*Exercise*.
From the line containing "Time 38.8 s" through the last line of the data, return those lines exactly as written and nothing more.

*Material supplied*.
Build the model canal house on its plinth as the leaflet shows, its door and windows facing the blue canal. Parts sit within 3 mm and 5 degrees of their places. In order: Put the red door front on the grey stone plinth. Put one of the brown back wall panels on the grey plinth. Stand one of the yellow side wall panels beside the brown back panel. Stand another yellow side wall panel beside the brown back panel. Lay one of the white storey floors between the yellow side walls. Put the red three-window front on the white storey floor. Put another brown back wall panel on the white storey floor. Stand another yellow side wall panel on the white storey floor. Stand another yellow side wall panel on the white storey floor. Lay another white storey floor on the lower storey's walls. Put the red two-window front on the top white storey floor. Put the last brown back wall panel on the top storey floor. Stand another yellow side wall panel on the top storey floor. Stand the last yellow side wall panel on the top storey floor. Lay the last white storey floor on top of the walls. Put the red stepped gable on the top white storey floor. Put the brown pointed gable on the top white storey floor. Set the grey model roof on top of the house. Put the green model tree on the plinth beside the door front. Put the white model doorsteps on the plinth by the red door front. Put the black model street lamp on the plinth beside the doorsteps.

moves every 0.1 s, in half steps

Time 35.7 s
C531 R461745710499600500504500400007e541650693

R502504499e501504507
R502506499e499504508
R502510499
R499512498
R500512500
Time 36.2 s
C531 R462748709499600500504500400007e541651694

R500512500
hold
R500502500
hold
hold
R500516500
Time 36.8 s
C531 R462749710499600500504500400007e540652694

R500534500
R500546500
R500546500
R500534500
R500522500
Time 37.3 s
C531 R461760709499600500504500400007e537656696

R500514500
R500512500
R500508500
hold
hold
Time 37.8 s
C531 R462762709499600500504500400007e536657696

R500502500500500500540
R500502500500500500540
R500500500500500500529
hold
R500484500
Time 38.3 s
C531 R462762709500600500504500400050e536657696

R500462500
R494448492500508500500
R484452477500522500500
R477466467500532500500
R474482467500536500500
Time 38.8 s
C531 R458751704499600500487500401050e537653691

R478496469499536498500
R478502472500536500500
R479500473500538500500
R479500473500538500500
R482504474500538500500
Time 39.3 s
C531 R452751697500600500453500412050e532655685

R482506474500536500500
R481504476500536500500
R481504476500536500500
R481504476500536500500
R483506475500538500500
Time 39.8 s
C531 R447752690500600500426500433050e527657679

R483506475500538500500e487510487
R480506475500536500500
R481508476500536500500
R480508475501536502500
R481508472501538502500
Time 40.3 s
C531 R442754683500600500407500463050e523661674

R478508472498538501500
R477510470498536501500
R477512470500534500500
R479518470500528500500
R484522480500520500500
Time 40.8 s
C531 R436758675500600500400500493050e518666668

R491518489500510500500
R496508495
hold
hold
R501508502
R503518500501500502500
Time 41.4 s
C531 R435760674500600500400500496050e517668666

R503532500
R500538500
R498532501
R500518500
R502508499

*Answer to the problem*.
Time 38.8 s
C531 R458751704499600500487500401050e537653691

R478496469499536498500
R478502472500536500500
R479500473500538500500
R479500473500538500500
R482504474500538500500
Time 39.3 s
C531 R452751697500600500453500412050e532655685

R482506474500536500500
R481504476500536500500
R481504476500536500500
R481504476500536500500
R483506475500538500500
Time 39.8 s
C531 R447752690500600500426500433050e527657679

R483506475500538500500e487510487
R480506475500536500500
R481508476500536500500
R480508475501536502500
R481508472501538502500
Time 40.3 s
C531 R442754683500600500407500463050e523661674

R478508472498538501500
R477510470498536501500
R477512470500534500500
R479518470500528500500
R484522480500520500500
Time 40.8 s
C531 R436758675500600500400500493050e518666668

R491518489500510500500
R496508495
hold
hold
R501508502
R503518500501500502500
Time 41.4 s
C531 R435760674500600500400500496050e517668666

R503532500
R500538500
R498532501
R500518500
R502508499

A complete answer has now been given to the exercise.